You can use the essential oils of these herbs as sprays by mixing a few drops of these oils in water.
Spray the mixture in your bathroom, especially in moist places such as underneath sinks and on the windows.
Keep Your Outdoor Area Clean
If there’s a mess outdoors, like in your yard, all the efforts to control the flies in the bathroom and home will come to naught.
These flies breed in rotting debris such as leaf litter, pet feces, wet soil beds, and the wastes in garbage cans and compost bins.
Follow a proper yard-cleaning schedule, like you follow a house or bathroom cleaning schedule.
I can’t stress how important it is.
Regularly dispose of the waste in the yard. Do not let food waste accumulate in the garbage disposals of your yard or garden.

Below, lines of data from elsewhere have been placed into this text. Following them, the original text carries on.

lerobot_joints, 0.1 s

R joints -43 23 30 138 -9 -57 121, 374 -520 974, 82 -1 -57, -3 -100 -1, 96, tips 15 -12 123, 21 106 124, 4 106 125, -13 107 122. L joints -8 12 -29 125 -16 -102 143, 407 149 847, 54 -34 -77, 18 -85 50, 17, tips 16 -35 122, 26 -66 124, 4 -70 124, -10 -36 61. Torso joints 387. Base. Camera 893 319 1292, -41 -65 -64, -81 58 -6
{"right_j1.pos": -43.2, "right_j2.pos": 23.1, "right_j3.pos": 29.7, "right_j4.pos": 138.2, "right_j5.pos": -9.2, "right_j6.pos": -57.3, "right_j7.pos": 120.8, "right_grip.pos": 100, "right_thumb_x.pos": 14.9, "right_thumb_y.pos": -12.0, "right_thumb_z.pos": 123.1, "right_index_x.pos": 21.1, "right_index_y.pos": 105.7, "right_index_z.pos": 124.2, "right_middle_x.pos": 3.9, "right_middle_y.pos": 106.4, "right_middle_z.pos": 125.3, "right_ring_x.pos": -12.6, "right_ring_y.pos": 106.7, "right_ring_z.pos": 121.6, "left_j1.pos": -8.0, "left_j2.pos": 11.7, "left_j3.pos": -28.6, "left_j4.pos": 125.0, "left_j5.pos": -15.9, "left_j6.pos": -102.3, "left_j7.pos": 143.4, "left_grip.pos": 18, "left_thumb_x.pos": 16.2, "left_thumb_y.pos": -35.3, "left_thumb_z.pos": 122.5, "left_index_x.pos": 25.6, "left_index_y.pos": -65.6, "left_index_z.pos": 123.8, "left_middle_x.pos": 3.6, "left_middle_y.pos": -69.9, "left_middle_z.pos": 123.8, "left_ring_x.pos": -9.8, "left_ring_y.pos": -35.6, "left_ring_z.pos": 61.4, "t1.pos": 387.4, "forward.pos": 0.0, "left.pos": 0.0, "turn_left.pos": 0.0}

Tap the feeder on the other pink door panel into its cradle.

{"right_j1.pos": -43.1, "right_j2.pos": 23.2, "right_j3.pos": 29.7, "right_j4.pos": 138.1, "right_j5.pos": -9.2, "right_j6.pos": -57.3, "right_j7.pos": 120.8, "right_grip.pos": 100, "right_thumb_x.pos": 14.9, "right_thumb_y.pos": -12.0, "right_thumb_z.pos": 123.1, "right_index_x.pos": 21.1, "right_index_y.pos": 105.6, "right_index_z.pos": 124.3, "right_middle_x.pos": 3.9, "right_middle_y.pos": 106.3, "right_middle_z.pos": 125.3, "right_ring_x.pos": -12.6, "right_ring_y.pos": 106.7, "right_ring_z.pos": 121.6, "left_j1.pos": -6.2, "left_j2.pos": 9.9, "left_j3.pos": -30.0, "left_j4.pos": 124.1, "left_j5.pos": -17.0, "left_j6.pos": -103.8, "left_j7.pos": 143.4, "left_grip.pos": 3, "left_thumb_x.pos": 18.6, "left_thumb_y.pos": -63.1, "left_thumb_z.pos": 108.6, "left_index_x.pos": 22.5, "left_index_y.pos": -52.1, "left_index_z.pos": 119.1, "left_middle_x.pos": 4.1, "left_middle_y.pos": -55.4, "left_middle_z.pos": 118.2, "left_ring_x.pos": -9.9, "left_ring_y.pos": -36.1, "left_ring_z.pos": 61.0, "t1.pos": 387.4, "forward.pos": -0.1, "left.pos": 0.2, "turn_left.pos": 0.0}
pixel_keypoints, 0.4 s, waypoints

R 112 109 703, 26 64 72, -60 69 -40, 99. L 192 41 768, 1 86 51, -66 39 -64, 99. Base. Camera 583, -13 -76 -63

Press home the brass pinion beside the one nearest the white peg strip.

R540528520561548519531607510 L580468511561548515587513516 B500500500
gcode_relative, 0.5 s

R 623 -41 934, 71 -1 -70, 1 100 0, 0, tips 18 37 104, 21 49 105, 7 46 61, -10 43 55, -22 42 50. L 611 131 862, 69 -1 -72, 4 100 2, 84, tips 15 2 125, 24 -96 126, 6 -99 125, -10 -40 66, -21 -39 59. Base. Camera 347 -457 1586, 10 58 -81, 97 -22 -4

These wastes are breeding grounds for flies where they lay eggs. The eggs produce maggots, which mature into adult flies, worsening the infestation.
Seal Cracks On The Windowsills
Small flies, bugs, and even wasps can get inside the bathroom by crawling through the crevices on the windowsills.
It’s the primary way of flies entering the home when windows are closed.
Caulk those gaps with a quality sealant, preferably with a silicone-based or polyurethane-based sealant. These sealants are waterproof, tough, and long-lasting.
Install Meshed Window Screens On The Bathroom Windows
The final step is optional. Installing meshed window screens on the bathroom windows and vents prevents flies and pests from entering through the windows.
The best part is that the window screens don’t hamper ventilation.
Monitor And Repeat
Tiny bugs and flies can be a pain in the back to eliminate. And most of the time, it’s not a one-time affair because these small pests have their way of raising their heads again.
So, monitoring and taking immediate action is vital for keeping these tiny pests off your property.
Professional Pest Control
Let’s face it, DIY ways have limitations. Lack of time and severe fly infestations can also come in the way of getting rid of flies in the bathroom.
If your repeated efforts fail, hiring a pest control expert to do the heavy lifting is best.
Frequently Asked Questions
Why Do I Have Tiny Black Flies In My Bathroom?
The organic waste build-up in the drains causes flies invasion through the bathroom windows and vents, potted plants, food wastes, decaying organic material, and excessive moisture issues cause flies in the bathroom.
Another reason is that flies in the kitchen and basement can spill over to your bathroom.
Are Small Black Flies In Bathroom Harmful To Humans?
Not all tiny black flies in bathrooms are harmful. However, flies like house flies and phorid flies can spread diseases. And mosquitoes are also carriers of diseases like dengue and Lyme disease.
Are Small Flies In The Bathroom Attracted To Light?
Yes. Flies such as fungus gnats and phorid flies are attracted to light.
Glowing light bulbs in the house and bathroom draw these flies indoors.
Drain flies, or moth or sewer flies, aren’t the only tiny flies in your bathroom.
Fungus gnats, phorid flies, house flies, mosquitoes, and fruit flies are five other flies that can breed in the bathroom waste.
Removing their breeding grounds, controlling moisture, and taking preventive measures to prevent them from returning are keys to keeping your bathroom free from these flies.